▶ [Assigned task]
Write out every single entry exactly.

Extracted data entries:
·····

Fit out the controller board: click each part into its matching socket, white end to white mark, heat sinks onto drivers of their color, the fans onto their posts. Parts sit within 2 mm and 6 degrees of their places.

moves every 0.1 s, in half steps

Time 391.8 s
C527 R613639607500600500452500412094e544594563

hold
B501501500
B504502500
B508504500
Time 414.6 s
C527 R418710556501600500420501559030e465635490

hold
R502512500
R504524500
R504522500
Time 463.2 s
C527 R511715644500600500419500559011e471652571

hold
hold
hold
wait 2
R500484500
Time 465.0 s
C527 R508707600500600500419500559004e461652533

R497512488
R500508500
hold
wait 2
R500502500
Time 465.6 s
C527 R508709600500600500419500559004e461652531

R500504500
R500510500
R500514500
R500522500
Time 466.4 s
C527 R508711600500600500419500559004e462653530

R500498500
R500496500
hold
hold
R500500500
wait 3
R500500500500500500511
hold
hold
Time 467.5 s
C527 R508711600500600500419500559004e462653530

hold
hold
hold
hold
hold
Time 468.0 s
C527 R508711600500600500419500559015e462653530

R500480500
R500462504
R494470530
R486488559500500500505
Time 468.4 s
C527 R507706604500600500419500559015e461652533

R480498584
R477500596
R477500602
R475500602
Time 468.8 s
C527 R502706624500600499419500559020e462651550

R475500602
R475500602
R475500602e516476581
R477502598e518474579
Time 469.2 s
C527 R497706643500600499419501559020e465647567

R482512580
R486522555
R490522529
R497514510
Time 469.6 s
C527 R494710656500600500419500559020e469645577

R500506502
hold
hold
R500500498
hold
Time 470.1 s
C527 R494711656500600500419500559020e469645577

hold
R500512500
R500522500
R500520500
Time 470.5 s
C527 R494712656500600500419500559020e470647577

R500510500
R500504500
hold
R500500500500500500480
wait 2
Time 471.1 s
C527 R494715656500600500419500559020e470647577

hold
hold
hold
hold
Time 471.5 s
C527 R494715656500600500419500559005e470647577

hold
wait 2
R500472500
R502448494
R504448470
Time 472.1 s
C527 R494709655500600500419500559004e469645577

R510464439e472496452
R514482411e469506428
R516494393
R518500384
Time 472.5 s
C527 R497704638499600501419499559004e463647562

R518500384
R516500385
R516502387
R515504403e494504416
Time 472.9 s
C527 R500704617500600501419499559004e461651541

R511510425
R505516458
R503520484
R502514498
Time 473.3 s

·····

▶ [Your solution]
Fit out the controller board: click each part into its matching socket, white end to white mark, heat sinks onto drivers of their color, the fans onto their posts. Parts sit within 2 mm and 6 degrees of their places.

moves every 0.1 s, in half steps

Time 391.8 s
C527 R613639607500600500452500412094e544594563

hold
B501501500
B504502500
B508504500
Time 414.6 s
C527 R418710556501600500420501559030e465635490

hold
R502512500
R504524500
R504522500
Time 463.2 s
C527 R511715644500600500419500559011e471652571

hold
hold
hold
wait 2
R500484500
Time 465.0 s
C527 R508707600500600500419500559004e461652533

R497512488
R500508500
hold
wait 2
R500502500
Time 465.6 s
C527 R508709600500600500419500559004e461652531

R500504500
R500510500
R500514500
R500522500
Time 466.4 s
C527 R508711600500600500419500559004e462653530

R500498500
R500496500
hold
hold
R500500500
wait 3
R500500500500500500511
hold
hold
Time 467.5 s
C527 R508711600500600500419500559004e462653530

hold
hold
hold
hold
hold
Time 468.0 s
C527 R508711600500600500419500559015e462653530

R500480500
R500462504
R494470530
R486488559500500500505
Time 468.4 s
C527 R507706604500600500419500559015e461652533

R480498584
R477500596
R477500602
R475500602
Time 468.8 s
C527 R502706624500600499419500559020e462651550

R475500602
R475500602
R475500602e516476581
R477502598e518474579
Time 469.2 s
C527 R497706643500600499419501559020e465647567

R482512580
R486522555
R490522529
R497514510
Time 469.6 s
C527 R494710656500600500419500559020e469645577

R500506502
hold
hold
R500500498
hold
Time 470.1 s
C527 R494711656500600500419500559020e469645577

hold
R500512500
R500522500
R500520500
Time 470.5 s
C527 R494712656500600500419500559020e470647577

R500510500
R500504500
hold
R500500500500500500480
wait 2
Time 471.1 s
C527 R494715656500600500419500559020e470647577

hold
hold
hold
hold
Time 471.5 s
C527 R494715656500600500419500559005e470647577

hold
wait 2
R500472500
R502448494
R504448470
Time 472.1 s
C527 R494709655500600500419500559004e469645577

R510464439e472496452
R514482411e469506428
R516494393
R518500384
Time 472.5 s
C527 R497704638499600501419499559004e463647562

R518500384
R516500385
R516502387
R515504403e494504416
Time 472.9 s
C527 R500704617500600501419499559004e461651541

R511510425
R505516458
R503520484
R502514498
Time 473.3 s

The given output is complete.